Here I am still thinking about my New Year's Resolutions and what do you know- the year is almost a quarter of the way over already! Maybe my resolution should be to make a resolution. I heard someone say that resolutions were a new beginning to bad habits. Probably right.
I don't normally make resolutions. I'm just not a committed enough person. I would just be setting myself up for failure. But there are some things that have to happen this year. Not resolutions. Just changes in order to make things better. I HAVE to lose weight. At least 5 kilos. Sounds so easy. But I'm lazy when it comes to exercise and I love food. And Chai Lattes. And diet coke. And the occasional glass of red wine. And eating out with friends. And it doesn't help that Miss E and are trying to cook our way through Women's Weekly Cooking Class. Or that Mr J has enrolled for he Duke of Edinburgh award and cooking is the skill he has elected to develop. Walking BORES me to tears. I just keep thinking of better things I could be doing. But really, if I want to lose weight there probably isn't any better things I could be doing. Right?? So, I do make myself go occasionally. I won't go though if I don't have a good book loaded onto the iPod. Otherwise it really would be a senseless waste of time. And I finished the last book I was listening to 6 weeks ago. I haven't decided which one I am going to listen to next. So, I haven't walked since. You can't rush these decisions you know.

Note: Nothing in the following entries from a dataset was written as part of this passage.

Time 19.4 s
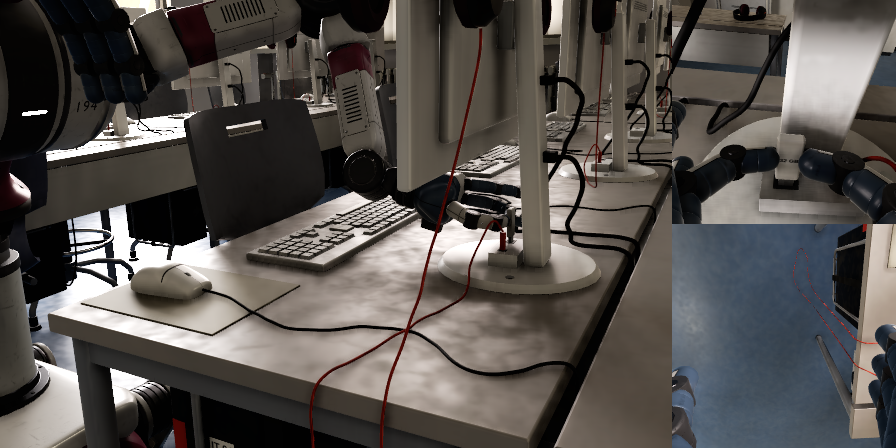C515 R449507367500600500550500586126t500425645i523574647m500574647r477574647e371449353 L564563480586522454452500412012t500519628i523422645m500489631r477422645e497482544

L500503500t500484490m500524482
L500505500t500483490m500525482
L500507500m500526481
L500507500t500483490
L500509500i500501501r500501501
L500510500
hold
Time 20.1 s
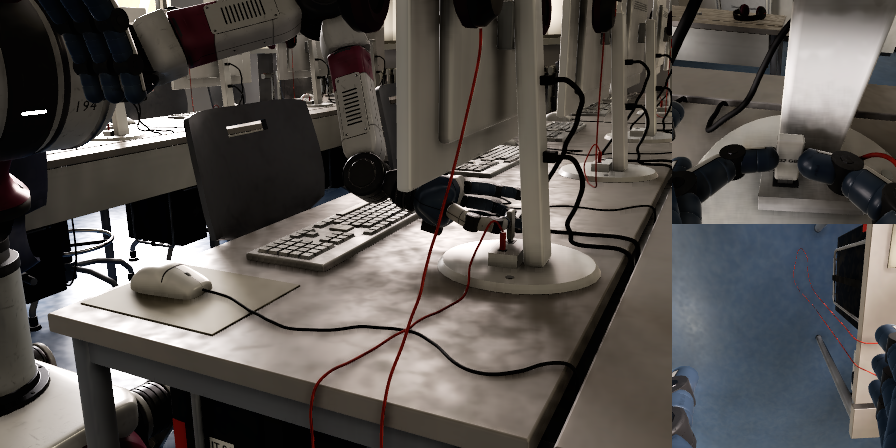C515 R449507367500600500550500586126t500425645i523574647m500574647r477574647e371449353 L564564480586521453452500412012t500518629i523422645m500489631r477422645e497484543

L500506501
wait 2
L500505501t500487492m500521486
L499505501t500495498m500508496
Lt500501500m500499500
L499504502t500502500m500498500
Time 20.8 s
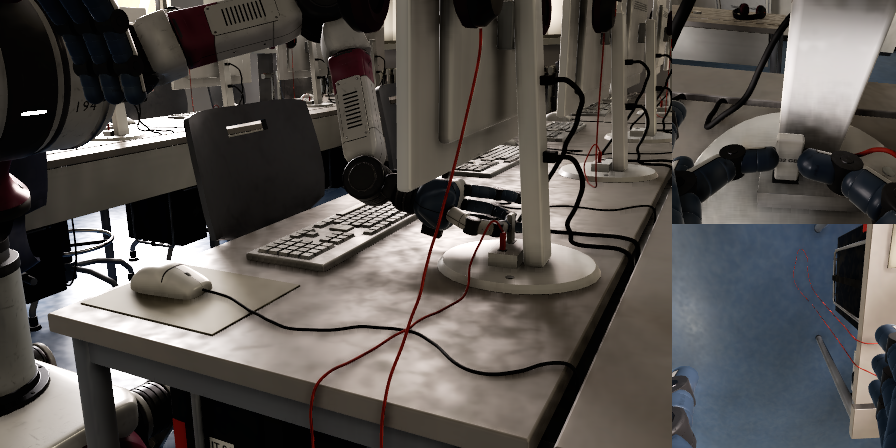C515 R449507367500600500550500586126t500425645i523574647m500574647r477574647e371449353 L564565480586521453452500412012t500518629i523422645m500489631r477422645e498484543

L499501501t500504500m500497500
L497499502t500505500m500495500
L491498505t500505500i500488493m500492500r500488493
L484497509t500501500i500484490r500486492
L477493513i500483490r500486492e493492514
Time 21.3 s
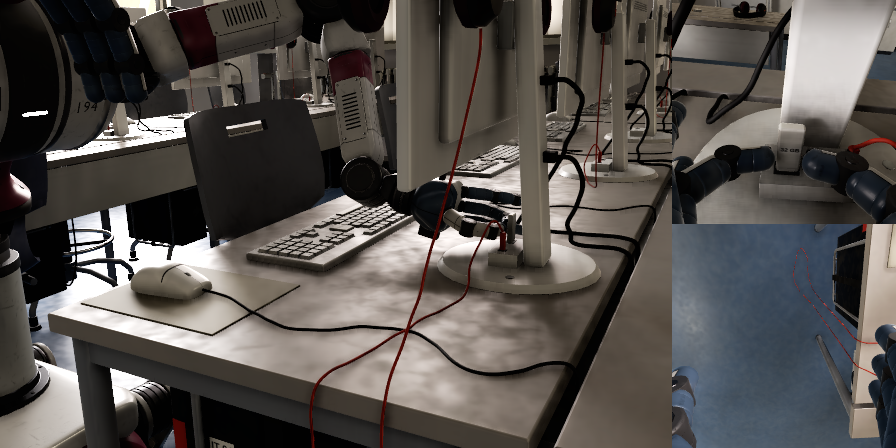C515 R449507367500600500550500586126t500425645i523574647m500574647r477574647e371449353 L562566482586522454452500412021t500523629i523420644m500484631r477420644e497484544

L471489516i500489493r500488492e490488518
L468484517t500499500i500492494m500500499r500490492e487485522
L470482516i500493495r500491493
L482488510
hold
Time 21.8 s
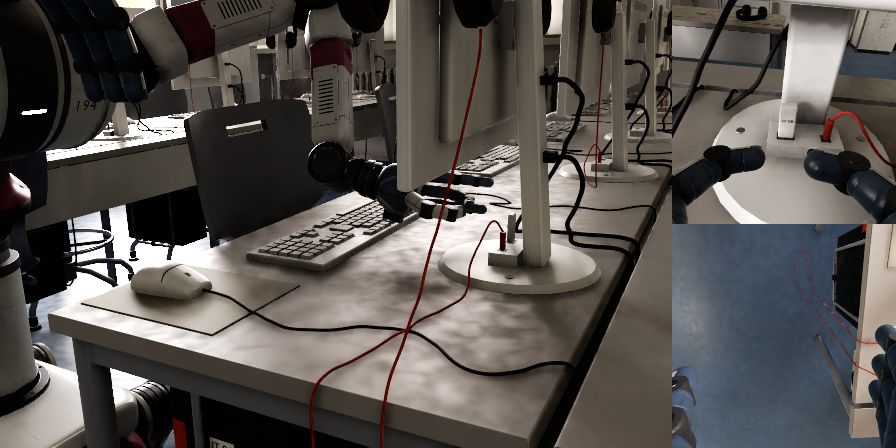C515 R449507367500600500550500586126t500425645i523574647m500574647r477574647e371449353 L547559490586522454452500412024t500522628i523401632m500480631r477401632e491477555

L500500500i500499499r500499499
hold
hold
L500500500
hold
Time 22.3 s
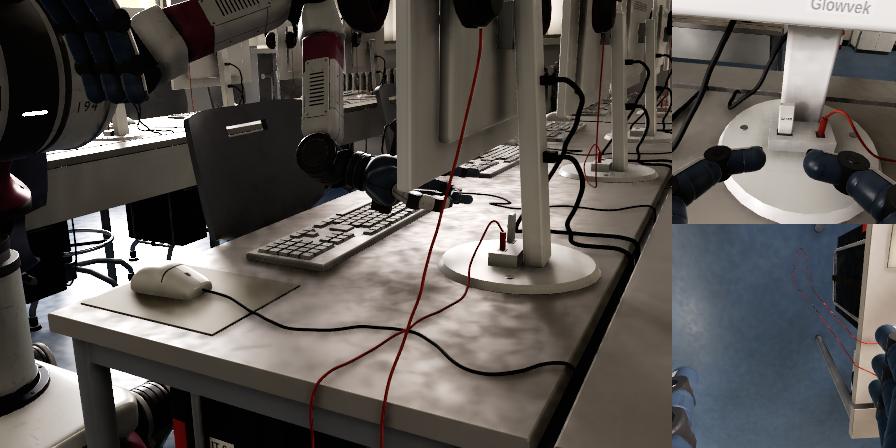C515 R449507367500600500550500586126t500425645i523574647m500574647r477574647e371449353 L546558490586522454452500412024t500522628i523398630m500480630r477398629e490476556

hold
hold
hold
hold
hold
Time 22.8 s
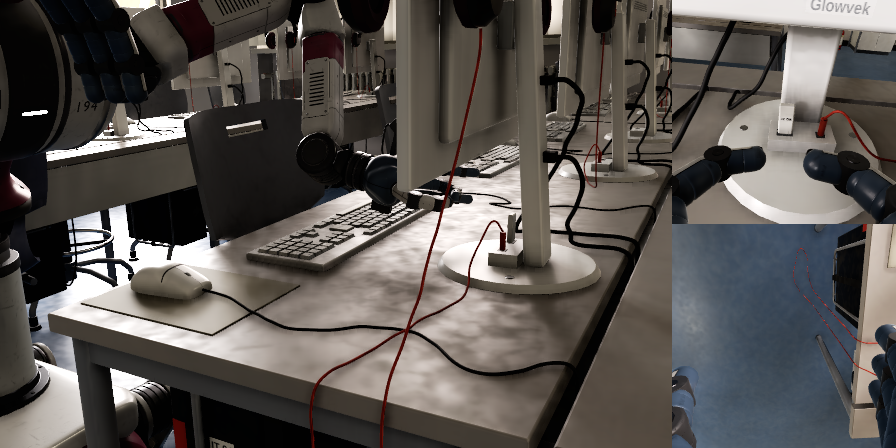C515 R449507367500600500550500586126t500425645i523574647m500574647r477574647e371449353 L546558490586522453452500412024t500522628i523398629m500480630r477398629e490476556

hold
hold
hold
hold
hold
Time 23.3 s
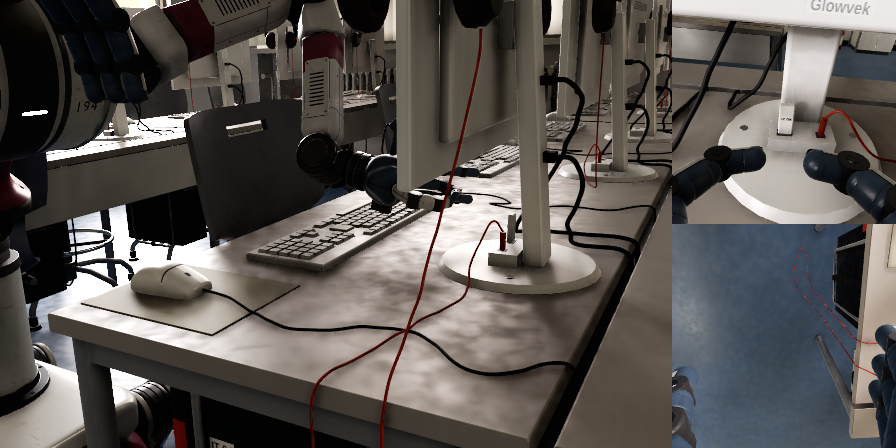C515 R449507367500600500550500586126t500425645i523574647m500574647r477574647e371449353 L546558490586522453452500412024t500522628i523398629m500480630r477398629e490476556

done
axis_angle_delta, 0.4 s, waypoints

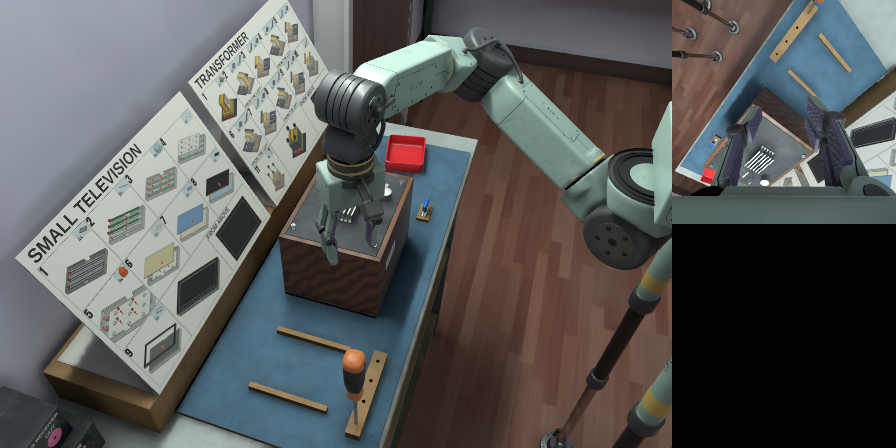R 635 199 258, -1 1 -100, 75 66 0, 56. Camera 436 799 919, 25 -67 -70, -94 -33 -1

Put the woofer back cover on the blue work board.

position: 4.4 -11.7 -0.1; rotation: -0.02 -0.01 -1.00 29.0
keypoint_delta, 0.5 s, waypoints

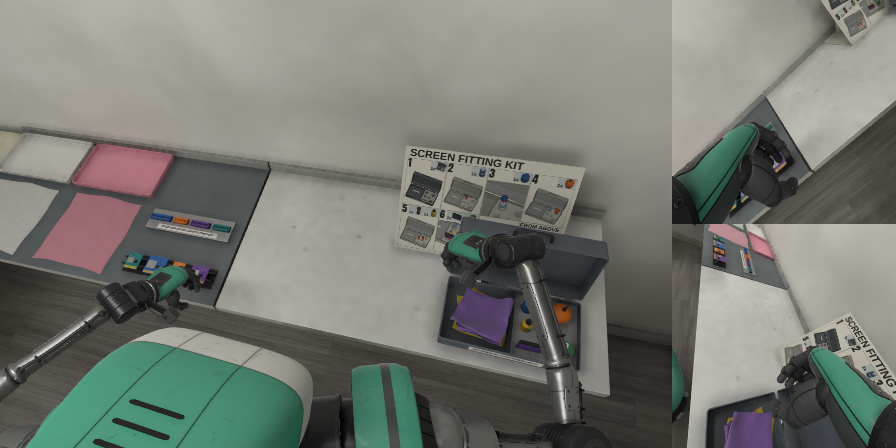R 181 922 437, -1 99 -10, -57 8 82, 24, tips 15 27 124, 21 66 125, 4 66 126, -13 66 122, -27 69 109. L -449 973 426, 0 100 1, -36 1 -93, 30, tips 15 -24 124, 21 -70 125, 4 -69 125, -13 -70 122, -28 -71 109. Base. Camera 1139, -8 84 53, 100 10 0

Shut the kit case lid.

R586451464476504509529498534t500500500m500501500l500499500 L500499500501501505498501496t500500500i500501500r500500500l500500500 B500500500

I am back at work almost full time this year. I'm meant to be working 4 days a week, but so far it has been five every week. Not that I am complaining. I am very grateful to have a 12 month contract at a beautiful school. Such an improvement on last year. But this increased work load means greater organisation at home. The plan was to have a meal planner so that on any one night when I am busy with work commitments, any other member of the family can look to see what they need to cook for that night. Good in theory right? The problem is that my meal planner has become more like a menu, with the child perusing the list to see what exciting things they might be having this week and then waiting for me to cook it for them, no matter how late home from work I am. That wasn't the idea. But at least I know what I will be cooking when I get home I guess.
And that's about as far as my organisation at home goes. My ironing pile seems to grow of it's own accord. Like the magic porridge pot. It just bubbles over and seeps it's way through my lounge room. The result- morning chaos. Nobody has any socks or underwear in their drawers. They're all in the laundry baskets. It has become somewhat of a morning ritual to have a formation resembling a rugby scrum over the washing baskets searching for socks, with only two minutes to spare before the bus comes. Articles of clothing end up everywhere in the frenzy, undies thrown across the room, socks dangling front the chandelier. I don't really have a chandelier. But come to think of it, one would look good in the family room...
So, organisation and weight loss. Two of the things on my HAVE to do list. Not my two strong points. This is going to be a challenge.